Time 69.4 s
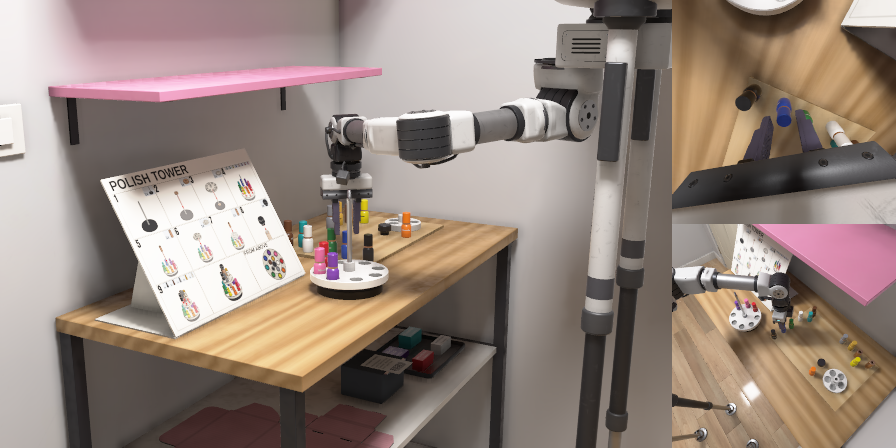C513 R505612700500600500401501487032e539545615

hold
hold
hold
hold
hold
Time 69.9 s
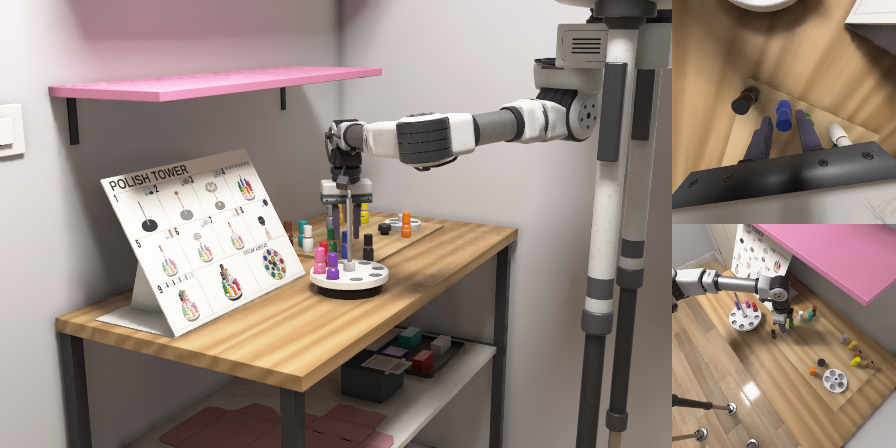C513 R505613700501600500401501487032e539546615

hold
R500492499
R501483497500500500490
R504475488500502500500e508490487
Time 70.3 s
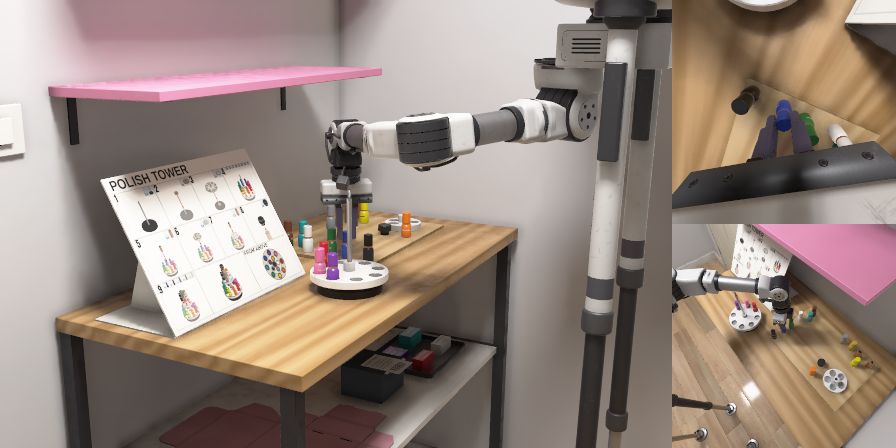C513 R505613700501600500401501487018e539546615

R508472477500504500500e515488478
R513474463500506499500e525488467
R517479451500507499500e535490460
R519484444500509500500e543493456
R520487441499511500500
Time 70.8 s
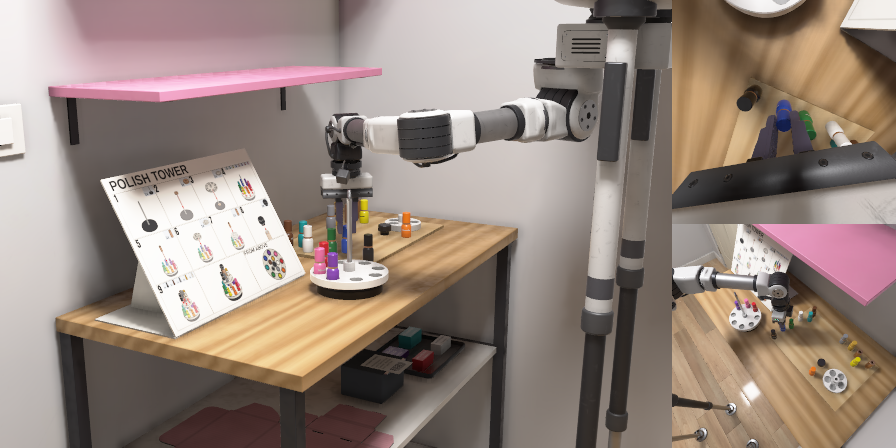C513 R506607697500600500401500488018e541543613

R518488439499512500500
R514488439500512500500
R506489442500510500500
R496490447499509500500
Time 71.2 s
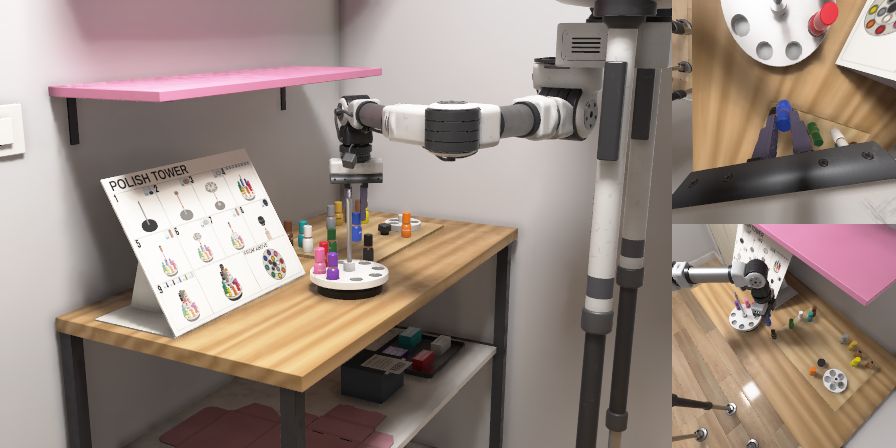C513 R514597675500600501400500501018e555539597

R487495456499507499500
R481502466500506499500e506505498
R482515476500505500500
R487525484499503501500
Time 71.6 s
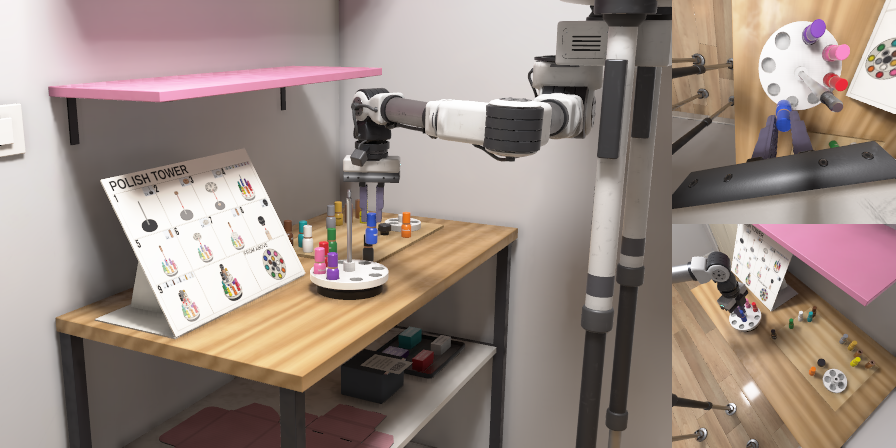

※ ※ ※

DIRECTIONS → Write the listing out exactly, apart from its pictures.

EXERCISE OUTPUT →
Time 69.4 s
C513 R505612700500600500401501487032e539545615

hold
hold
hold
hold
hold
Time 69.9 s
C513 R505613700501600500401501487032e539546615

hold
R500492499
R501483497500500500490
R504475488500502500500e508490487
Time 70.3 s
C513 R505613700501600500401501487018e539546615

R508472477500504500500e515488478
R513474463500506499500e525488467
R517479451500507499500e535490460
R519484444500509500500e543493456
R520487441499511500500
Time 70.8 s
C513 R506607697500600500401500488018e541543613

R518488439499512500500
R514488439500512500500
R506489442500510500500
R496490447499509500500
Time 71.2 s
C513 R514597675500600501400500501018e555539597

R487495456499507499500
R481502466500506499500e506505498
R482515476500505500500
R487525484499503501500
Time 71.6 s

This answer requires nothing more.